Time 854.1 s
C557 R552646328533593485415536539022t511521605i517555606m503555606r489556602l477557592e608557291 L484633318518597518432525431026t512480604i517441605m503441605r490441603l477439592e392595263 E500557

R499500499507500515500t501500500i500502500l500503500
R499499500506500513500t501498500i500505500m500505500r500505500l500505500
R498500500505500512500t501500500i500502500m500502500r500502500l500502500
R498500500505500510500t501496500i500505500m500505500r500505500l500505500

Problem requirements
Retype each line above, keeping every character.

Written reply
Time 854.1 s
C557 R552646328533593485415536539022t511521605i517555606m503555606r489556602l477557592e608557291 L484633318518597518432525431026t512480604i517441605m503441605r490441603l477439592e392595263 E500557

R499500499507500515500t501500500i500502500l500503500
R499499500506500513500t501498500i500505500m500505500r500505500l500505500
R498500500505500512500t501500500i500502500m500502500r500502500l500502500
R498500500505500510500t501496500i500505500m500505500r500505500l500505500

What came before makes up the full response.